2006-II-45

Note that each faces of the tetrahedron are equilateral triangle with side $3\text{ cm}$. Consider the base equilateral triangle $ABC$. Add a point $D$ on $BC$ such that $AD\perp BC$ and $BD=CD$. Note that $E$ is the centroid of $\mathrm{\Delta }ABC$.

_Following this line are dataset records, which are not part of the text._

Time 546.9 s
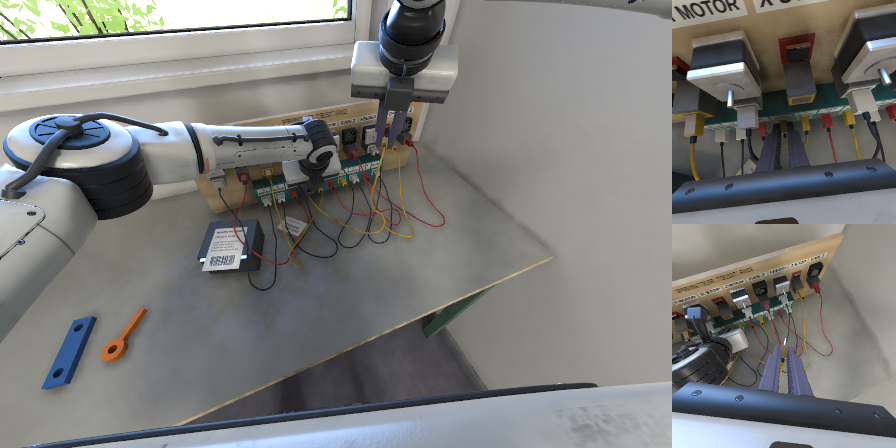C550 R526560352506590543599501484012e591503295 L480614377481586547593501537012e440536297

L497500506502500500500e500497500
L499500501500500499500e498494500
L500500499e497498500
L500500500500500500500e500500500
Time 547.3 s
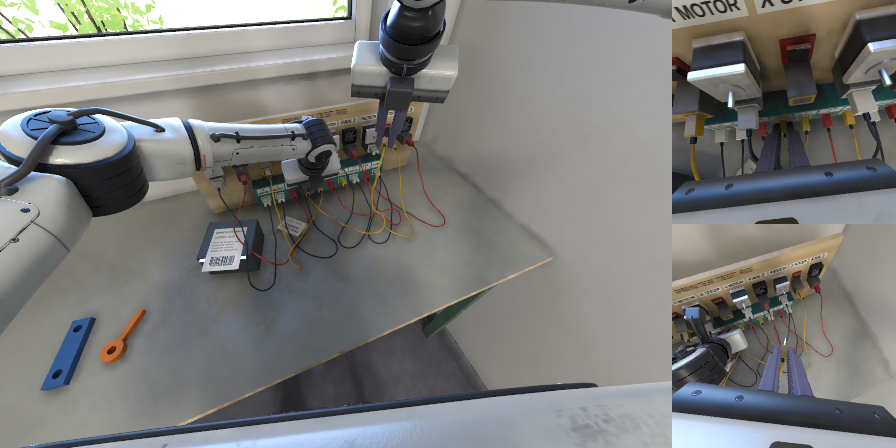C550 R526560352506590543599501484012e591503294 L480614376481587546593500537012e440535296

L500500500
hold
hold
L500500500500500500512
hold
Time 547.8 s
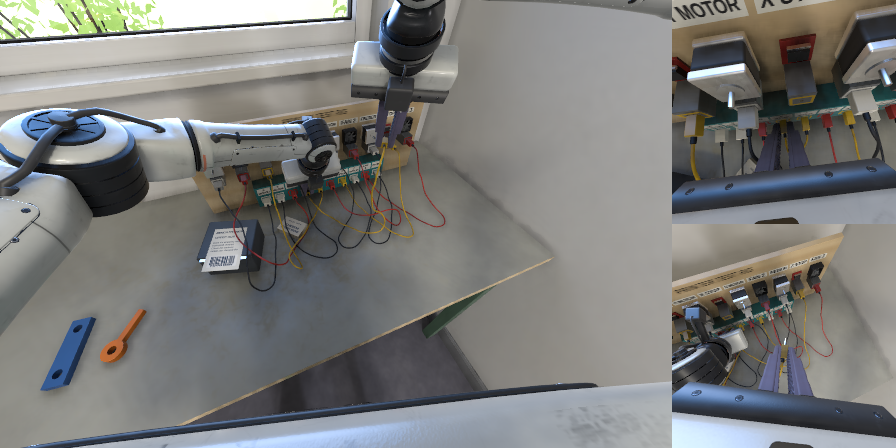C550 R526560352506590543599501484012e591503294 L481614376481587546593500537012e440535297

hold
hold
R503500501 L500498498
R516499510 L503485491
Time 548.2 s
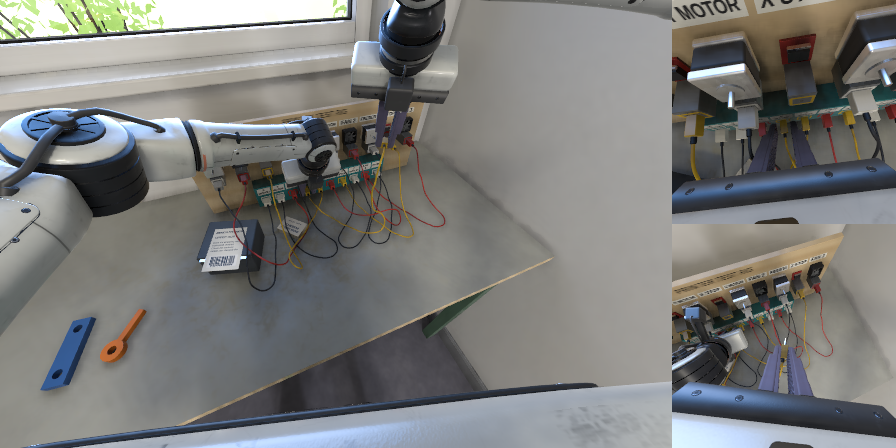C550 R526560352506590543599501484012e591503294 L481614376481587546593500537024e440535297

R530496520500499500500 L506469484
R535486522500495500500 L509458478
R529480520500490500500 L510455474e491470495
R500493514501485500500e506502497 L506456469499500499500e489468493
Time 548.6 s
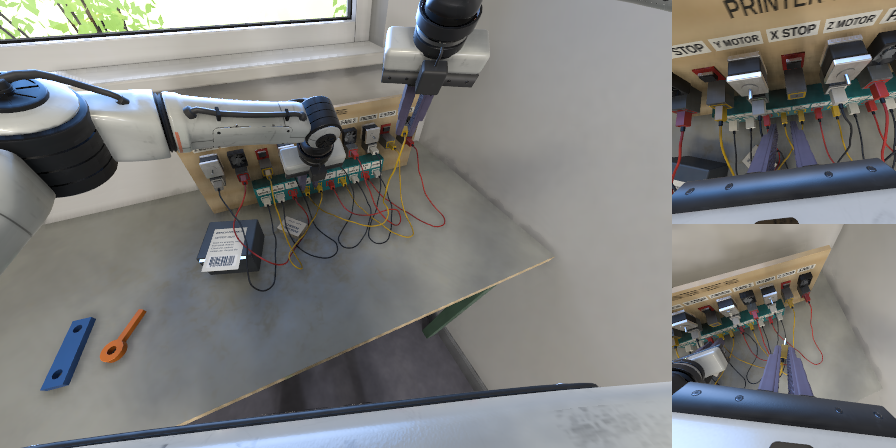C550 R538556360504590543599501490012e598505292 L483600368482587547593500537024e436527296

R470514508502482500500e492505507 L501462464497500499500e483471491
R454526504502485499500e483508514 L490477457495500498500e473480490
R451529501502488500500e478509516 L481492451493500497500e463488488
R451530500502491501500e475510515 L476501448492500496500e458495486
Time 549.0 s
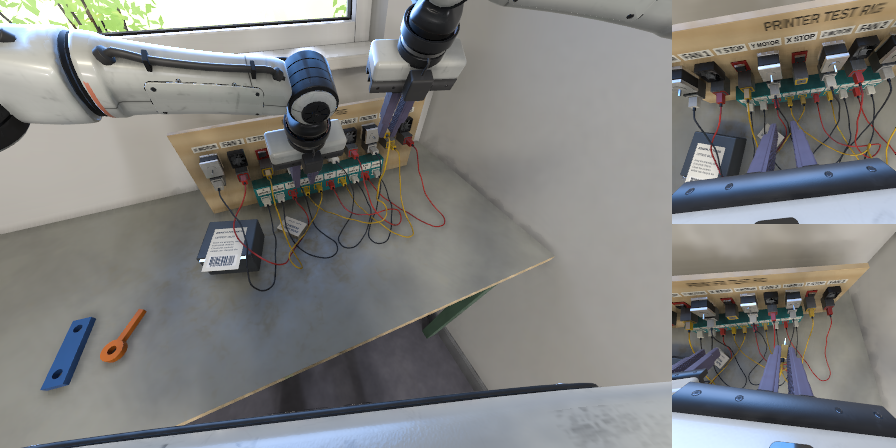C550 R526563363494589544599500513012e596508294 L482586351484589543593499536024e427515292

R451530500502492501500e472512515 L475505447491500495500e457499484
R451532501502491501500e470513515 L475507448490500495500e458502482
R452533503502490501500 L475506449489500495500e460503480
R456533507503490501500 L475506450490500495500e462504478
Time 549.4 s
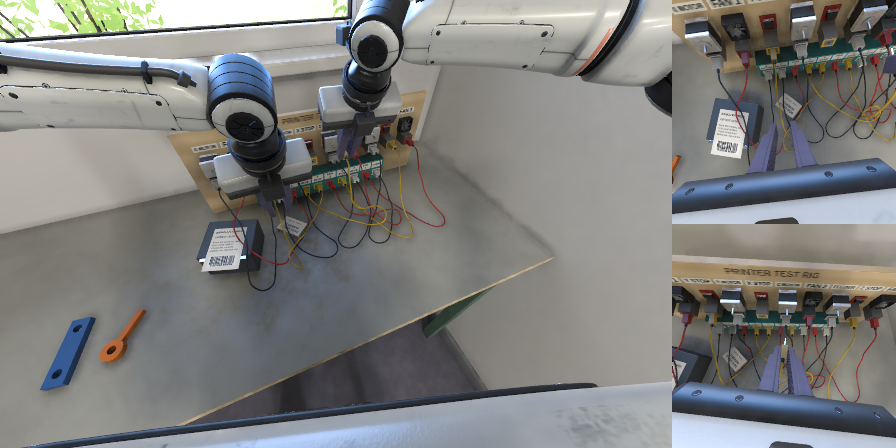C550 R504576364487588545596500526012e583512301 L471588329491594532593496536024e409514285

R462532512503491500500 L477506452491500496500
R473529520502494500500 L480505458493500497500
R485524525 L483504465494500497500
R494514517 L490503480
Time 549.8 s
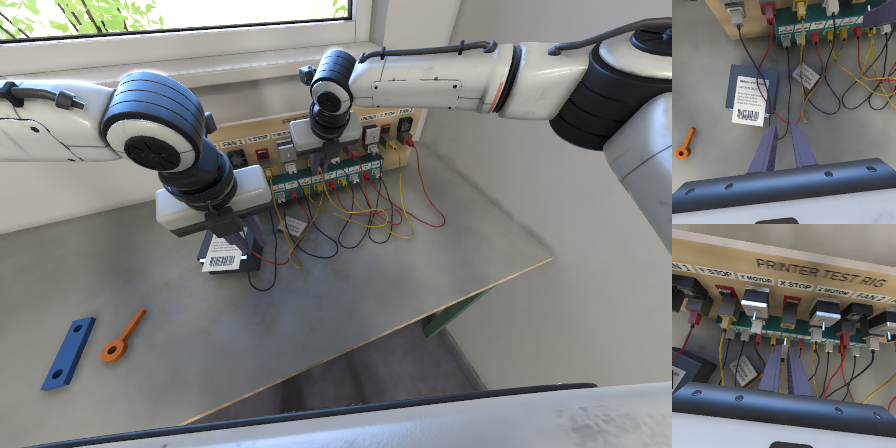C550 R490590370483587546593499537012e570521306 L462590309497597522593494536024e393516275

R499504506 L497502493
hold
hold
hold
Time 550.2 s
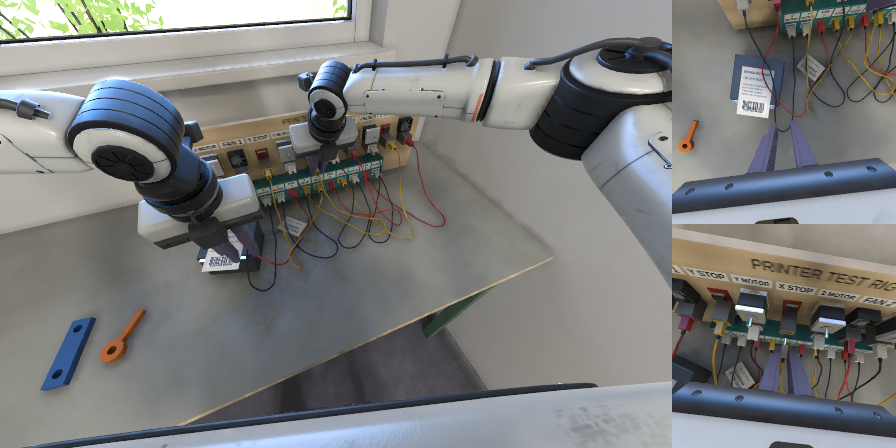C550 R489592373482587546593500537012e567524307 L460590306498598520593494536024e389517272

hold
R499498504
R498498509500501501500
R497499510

$\begin{array}{rcl}A{C}^2& =& A{D}^2+C{D}^2\\ (3{)}^2& =& A{D}^2+(1.5{)}^2\\ AD& =& {\displaystyle \frac{3\sqrt{3}}{2}}\text{ cm}\end{array}$

Since $E$ is the centroid of $\mathrm{\Delta }ABC$, $AE:ED=2:1$. Hence, we have $AE=\sqrt{3}\text{ cm}$. In $\mathrm{\Delta }VEA$,

$\begin{array}{rcl}V{A}^2& =& V{E}^2+A{E}^2\\ V{E}^2& =& (3{)}^2–(\sqrt{3}{)}^2\\ V{E}^2& =& 6\\ VE& =& \sqrt{6}\text{ cm}\end{array}$

Therefore, the height of the tetrahedron is $\sqrt{6}\text{ cm}$.